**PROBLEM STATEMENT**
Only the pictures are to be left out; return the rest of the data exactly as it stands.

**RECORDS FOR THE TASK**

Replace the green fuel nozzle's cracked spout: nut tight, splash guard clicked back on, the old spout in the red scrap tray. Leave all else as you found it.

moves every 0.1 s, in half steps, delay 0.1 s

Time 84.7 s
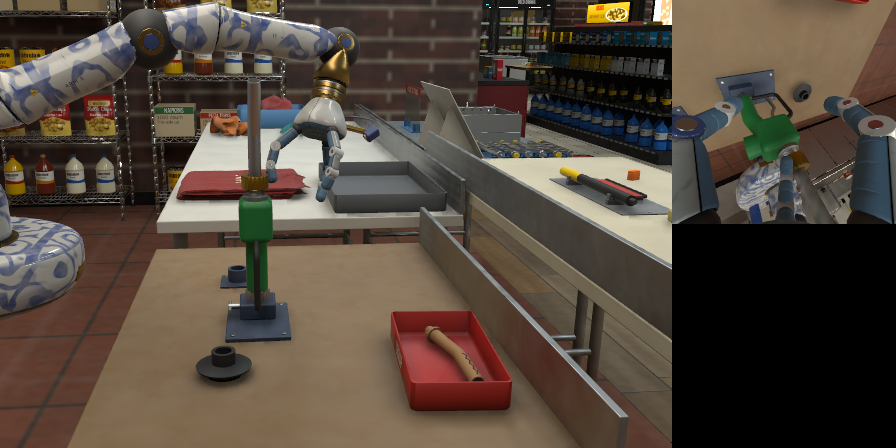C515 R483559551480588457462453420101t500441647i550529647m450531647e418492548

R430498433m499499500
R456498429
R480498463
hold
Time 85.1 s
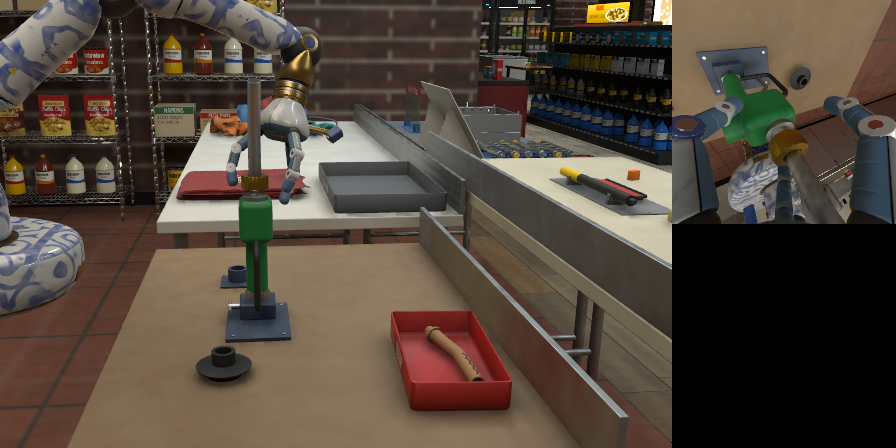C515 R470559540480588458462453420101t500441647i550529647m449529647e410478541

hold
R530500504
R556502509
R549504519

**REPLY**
Replace the green fuel nozzle's cracked spout: nut tight, splash guard clicked back on, the old spout in the red scrap tray. Leave all else as you found it.

moves every 0.1 s, in half steps, delay 0.1 s

Time 84.7 s
C515 R483559551480588457462453420101t500441647i550529647m450531647e418492548

R430498433m499499500
R456498429
R480498463
hold
Time 85.1 s
C515 R470559540480588458462453420101t500441647i550529647m449529647e410478541

hold
R530500504
R556502509
R549504519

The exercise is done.